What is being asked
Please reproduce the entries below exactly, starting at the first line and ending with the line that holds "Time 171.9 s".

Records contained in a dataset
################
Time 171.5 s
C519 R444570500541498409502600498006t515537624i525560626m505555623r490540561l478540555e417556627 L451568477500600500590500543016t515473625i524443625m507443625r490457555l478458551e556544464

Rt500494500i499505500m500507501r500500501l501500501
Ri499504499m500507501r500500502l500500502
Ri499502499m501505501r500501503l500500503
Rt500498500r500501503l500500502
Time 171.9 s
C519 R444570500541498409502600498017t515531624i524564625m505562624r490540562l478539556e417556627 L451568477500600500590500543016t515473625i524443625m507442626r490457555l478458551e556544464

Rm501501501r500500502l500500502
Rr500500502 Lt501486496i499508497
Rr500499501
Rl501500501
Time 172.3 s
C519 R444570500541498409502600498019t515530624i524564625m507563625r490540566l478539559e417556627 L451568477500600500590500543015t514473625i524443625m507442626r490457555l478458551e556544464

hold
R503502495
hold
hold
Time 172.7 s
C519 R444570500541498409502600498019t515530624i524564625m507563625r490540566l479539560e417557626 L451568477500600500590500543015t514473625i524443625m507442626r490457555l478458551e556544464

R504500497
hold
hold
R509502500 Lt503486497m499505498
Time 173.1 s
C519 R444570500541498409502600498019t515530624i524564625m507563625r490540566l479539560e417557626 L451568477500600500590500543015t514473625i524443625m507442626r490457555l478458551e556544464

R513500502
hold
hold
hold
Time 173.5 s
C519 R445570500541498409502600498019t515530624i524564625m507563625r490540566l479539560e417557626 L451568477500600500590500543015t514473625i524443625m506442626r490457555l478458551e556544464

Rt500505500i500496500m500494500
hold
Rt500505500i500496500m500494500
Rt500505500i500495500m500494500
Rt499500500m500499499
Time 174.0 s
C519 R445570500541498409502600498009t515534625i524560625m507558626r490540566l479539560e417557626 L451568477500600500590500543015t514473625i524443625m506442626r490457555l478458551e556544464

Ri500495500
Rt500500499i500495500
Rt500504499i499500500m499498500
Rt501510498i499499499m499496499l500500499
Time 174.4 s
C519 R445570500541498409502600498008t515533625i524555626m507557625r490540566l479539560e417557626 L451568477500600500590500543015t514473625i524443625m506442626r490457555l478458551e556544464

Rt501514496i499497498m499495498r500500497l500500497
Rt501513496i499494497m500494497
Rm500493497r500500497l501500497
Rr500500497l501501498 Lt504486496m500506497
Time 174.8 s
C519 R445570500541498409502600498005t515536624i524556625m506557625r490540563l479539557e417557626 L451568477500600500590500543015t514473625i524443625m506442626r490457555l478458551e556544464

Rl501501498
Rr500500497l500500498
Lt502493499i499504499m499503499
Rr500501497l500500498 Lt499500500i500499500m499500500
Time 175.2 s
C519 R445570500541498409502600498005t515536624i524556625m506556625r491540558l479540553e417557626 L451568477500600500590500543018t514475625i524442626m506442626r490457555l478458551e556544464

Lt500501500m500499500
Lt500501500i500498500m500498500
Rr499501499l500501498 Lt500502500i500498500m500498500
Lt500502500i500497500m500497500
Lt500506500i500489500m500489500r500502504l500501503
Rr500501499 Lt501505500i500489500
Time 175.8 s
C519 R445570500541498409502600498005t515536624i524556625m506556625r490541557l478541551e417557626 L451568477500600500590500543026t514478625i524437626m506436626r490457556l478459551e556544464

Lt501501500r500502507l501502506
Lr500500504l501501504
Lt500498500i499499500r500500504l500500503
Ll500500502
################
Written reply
Time 171.5 s
C519 R444570500541498409502600498006t515537624i525560626m505555623r490540561l478540555e417556627 L451568477500600500590500543016t515473625i524443625m507443625r490457555l478458551e556544464

Rt500494500i499505500m500507501r500500501l501500501
Ri499504499m500507501r500500502l500500502
Ri499502499m501505501r500501503l500500503
Rt500498500r500501503l500500502
Time 171.9 s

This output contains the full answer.